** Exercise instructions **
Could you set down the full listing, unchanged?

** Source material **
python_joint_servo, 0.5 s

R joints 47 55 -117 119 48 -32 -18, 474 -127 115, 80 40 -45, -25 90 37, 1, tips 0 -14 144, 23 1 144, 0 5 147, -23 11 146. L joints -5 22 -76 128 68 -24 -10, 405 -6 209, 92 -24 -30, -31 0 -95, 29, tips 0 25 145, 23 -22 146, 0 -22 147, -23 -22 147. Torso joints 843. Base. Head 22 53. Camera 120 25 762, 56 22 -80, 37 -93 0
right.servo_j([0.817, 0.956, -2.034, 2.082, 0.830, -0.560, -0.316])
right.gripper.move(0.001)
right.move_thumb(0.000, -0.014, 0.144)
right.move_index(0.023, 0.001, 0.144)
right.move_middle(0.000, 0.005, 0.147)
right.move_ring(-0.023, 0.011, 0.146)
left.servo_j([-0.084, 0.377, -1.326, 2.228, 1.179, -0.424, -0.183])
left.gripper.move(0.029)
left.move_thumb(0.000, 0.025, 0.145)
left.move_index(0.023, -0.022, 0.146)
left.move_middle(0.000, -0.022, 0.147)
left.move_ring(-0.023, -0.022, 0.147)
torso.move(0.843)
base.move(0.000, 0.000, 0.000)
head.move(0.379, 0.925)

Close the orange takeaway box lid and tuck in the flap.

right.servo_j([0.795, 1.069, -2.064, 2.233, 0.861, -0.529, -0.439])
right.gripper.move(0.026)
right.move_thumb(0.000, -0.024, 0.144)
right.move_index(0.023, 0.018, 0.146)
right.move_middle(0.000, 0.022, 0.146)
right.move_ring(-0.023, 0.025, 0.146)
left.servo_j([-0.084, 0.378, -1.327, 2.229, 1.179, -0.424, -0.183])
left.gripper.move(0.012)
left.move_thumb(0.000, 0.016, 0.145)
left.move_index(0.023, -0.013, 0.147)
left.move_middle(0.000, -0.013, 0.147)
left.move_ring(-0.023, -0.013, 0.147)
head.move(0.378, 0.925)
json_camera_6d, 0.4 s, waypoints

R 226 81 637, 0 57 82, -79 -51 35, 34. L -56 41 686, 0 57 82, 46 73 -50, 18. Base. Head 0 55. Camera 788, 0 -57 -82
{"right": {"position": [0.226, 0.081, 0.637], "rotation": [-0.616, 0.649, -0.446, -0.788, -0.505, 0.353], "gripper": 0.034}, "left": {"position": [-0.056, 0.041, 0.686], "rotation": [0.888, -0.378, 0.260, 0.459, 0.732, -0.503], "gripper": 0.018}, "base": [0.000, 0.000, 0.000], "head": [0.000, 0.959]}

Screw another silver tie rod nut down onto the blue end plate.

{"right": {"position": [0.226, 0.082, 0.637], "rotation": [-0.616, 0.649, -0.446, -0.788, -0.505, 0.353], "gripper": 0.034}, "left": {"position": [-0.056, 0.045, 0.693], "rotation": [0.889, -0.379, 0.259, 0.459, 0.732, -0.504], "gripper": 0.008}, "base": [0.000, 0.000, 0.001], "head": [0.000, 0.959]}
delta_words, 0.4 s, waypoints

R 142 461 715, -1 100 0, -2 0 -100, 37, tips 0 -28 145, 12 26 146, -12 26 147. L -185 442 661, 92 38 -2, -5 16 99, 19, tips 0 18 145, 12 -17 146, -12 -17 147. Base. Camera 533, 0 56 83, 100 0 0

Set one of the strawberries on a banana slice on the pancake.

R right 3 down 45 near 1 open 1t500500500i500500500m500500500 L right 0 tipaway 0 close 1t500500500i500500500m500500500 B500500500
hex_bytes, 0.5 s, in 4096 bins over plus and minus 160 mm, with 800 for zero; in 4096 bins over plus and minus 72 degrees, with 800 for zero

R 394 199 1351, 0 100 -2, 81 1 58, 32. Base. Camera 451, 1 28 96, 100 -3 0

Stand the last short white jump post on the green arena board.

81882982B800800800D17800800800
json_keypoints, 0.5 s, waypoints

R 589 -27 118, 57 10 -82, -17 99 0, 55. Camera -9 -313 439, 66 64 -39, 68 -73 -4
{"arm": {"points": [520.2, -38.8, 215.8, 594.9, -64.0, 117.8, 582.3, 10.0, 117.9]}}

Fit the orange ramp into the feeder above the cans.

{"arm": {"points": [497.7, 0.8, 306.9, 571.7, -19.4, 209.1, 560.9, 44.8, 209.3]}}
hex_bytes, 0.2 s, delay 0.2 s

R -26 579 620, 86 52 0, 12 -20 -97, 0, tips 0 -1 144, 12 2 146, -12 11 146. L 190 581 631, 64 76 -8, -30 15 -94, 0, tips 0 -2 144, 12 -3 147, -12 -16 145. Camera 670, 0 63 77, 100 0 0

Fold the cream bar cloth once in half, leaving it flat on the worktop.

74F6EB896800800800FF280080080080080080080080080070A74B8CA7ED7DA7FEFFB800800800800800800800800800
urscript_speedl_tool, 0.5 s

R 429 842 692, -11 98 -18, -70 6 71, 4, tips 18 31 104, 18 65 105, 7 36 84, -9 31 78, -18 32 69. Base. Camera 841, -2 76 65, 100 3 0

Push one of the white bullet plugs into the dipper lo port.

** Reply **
python_joint_servo, 0.5 s

R joints 47 55 -117 119 48 -32 -18, 474 -127 115, 80 40 -45, -25 90 37, 1, tips 0 -14 144, 23 1 144, 0 5 147, -23 11 146. L joints -5 22 -76 128 68 -24 -10, 405 -6 209, 92 -24 -30, -31 0 -95, 29, tips 0 25 145, 23 -22 146, 0 -22 147, -23 -22 147. Torso joints 843. Base. Head 22 53. Camera 120 25 762, 56 22 -80, 37 -93 0
right.servo_j([0.817, 0.956, -2.034, 2.082, 0.830, -0.560, -0.316])
right.gripper.move(0.001)
right.move_thumb(0.000, -0.014, 0.144)
right.move_index(0.023, 0.001, 0.144)
right.move_middle(0.000, 0.005, 0.147)
right.move_ring(-0.023, 0.011, 0.146)
left.servo_j([-0.084, 0.377, -1.326, 2.228, 1.179, -0.424, -0.183])
left.gripper.move(0.029)
left.move_thumb(0.000, 0.025, 0.145)
left.move_index(0.023, -0.022, 0.146)
left.move_middle(0.000, -0.022, 0.147)
left.move_ring(-0.023, -0.022, 0.147)
torso.move(0.843)
base.move(0.000, 0.000, 0.000)
head.move(0.379, 0.925)

Close the orange takeaway box lid and tuck in the flap.

right.servo_j([0.795, 1.069, -2.064, 2.233, 0.861, -0.529, -0.439])
right.gripper.move(0.026)
right.move_thumb(0.000, -0.024, 0.144)
right.move_index(0.023, 0.018, 0.146)
right.move_middle(0.000, 0.022, 0.146)
right.move_ring(-0.023, 0.025, 0.146)
left.servo_j([-0.084, 0.378, -1.327, 2.229, 1.179, -0.424, -0.183])
left.gripper.move(0.012)
left.move_thumb(0.000, 0.016, 0.145)
left.move_index(0.023, -0.013, 0.147)
left.move_middle(0.000, -0.013, 0.147)
left.move_ring(-0.023, -0.013, 0.147)
head.move(0.378, 0.925)
json_camera_6d, 0.4 s, waypoints

R 226 81 637, 0 57 82, -79 -51 35, 34. L -56 41 686, 0 57 82, 46 73 -50, 18. Base. Head 0 55. Camera 788, 0 -57 -82
{"right": {"position": [0.226, 0.081, 0.637], "rotation": [-0.616, 0.649, -0.446, -0.788, -0.505, 0.353], "gripper": 0.034}, "left": {"position": [-0.056, 0.041, 0.686], "rotation": [0.888, -0.378, 0.260, 0.459, 0.732, -0.503], "gripper": 0.018}, "base": [0.000, 0.000, 0.000], "head": [0.000, 0.959]}

Screw another silver tie rod nut down onto the blue end plate.

{"right": {"position": [0.226, 0.082, 0.637], "rotation": [-0.616, 0.649, -0.446, -0.788, -0.505, 0.353], "gripper": 0.034}, "left": {"position": [-0.056, 0.045, 0.693], "rotation": [0.889, -0.379, 0.259, 0.459, 0.732, -0.504], "gripper": 0.008}, "base": [0.000, 0.000, 0.001], "head": [0.000, 0.959]}
delta_words, 0.4 s, waypoints

R 142 461 715, -1 100 0, -2 0 -100, 37, tips 0 -28 145, 12 26 146, -12 26 147. L -185 442 661, 92 38 -2, -5 16 99, 19, tips 0 18 145, 12 -17 146, -12 -17 147. Base. Camera 533, 0 56 83, 100 0 0

Set one of the strawberries on a banana slice on the pancake.

R right 3 down 45 near 1 open 1t500500500i500500500m500500500 L right 0 tipaway 0 close 1t500500500i500500500m500500500 B500500500
hex_bytes, 0.5 s, in 4096 bins over plus and minus 160 mm, with 800 for zero; in 4096 bins over plus and minus 72 degrees, with 800 for zero

R 394 199 1351, 0 100 -2, 81 1 58, 32. Base. Camera 451, 1 28 96, 100 -3 0

Stand the last short white jump post on the green arena board.

81882982B800800800D17800800800
json_keypoints, 0.5 s, waypoints

R 589 -27 118, 57 10 -82, -17 99 0, 55. Camera -9 -313 439, 66 64 -39, 68 -73 -4
{"arm": {"points": [520.2, -38.8, 215.8, 594.9, -64.0, 117.8, 582.3, 10.0, 117.9]}}

Fit the orange ramp into the feeder above the cans.

{"arm": {"points": [497.7, 0.8, 306.9, 571.7, -19.4, 209.1, 560.9, 44.8, 209.3]}}
hex_bytes, 0.2 s, delay 0.2 s

R -26 579 620, 86 52 0, 12 -20 -97, 0, tips 0 -1 144, 12 2 146, -12 11 146. L 190 581 631, 64 76 -8, -30 15 -94, 0, tips 0 -2 144, 12 -3 147, -12 -16 145. Camera 670, 0 63 77, 100 0 0

Fold the cream bar cloth once in half, leaving it flat on the worktop.

74F6EB896800800800FF280080080080080080080080080070A74B8CA7ED7DA7FEFFB800800800800800800800800800
urscript_speedl_tool, 0.5 s

R 429 842 692, -11 98 -18, -70 6 71, 4, tips 18 31 104, 18 65 105, 7 36 84, -9 31 78, -18 32 69. Base. Camera 841, -2 76 65, 100 3 0

Push one of the white bullet plugs into the dipper lo port.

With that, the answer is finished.